For those not in the know, client certificates are used all over healthcare—they form the trust backbone of networks like DIRECT, Commonwell, and The Sequoia Project. In most places where APIs are consumed, there is only one certificate pair—the server certificate. Some magic called a “TLS Handshake” happens, and using only the one pair, all traffic is encrypted.
Client certificates add a second pair of certificates, and as you can imagine, they belong to the client. They present an older (but still relatively sane and secure) method authentication. The process goes something like this:
- Some kind of manual exchange of the client certificate public key happens, and gets stored on the server application. This is usually done in the context of a phone call/e-mail conversation.

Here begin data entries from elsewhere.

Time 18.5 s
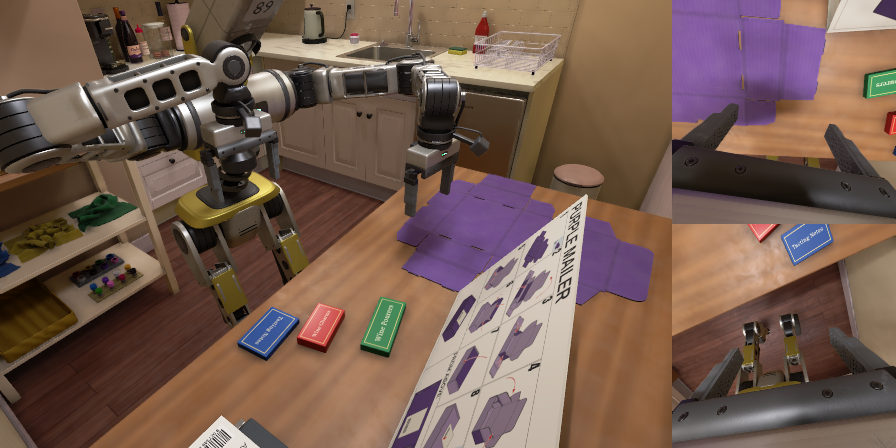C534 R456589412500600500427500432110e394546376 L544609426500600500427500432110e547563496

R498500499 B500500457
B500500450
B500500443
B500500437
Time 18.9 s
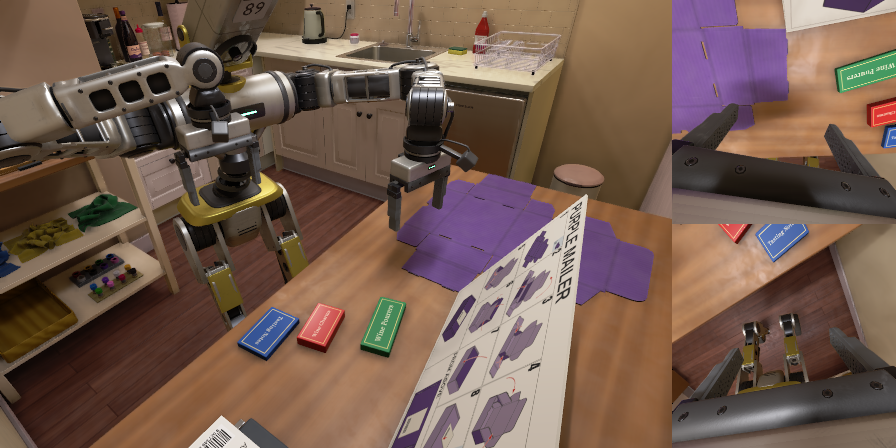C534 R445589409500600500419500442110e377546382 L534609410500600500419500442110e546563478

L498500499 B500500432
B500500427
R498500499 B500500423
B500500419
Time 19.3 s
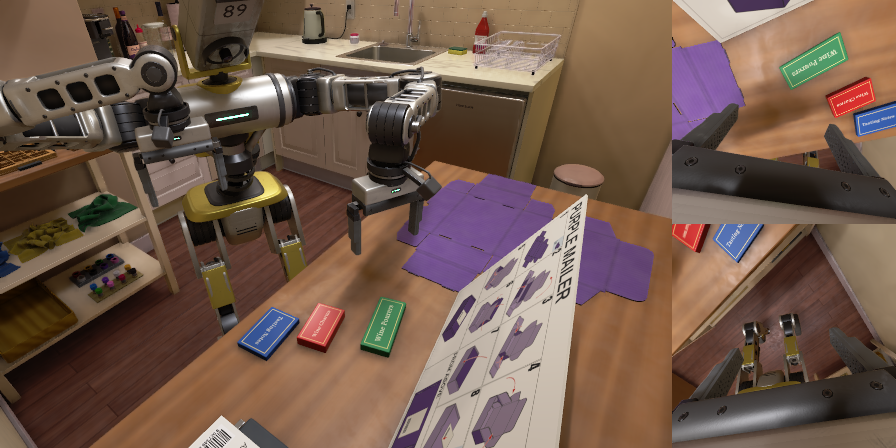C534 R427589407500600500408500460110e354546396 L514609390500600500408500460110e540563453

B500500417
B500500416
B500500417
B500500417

- The client is configured to use said public key, and private key making requests to the server.
- Incoming requests to the server need to be examined for the client certificate sent as part of the HTTPS request.
- The server needs to look up the sender via the public key already on file.
- The server needs to validate that the sender also has the private key, usually through the form of a signature.
Long story short, it’s similar in complexity to an OAuth style API authentication scheme, but relies on two organizations having a trust relationship ahead of time to share a public key.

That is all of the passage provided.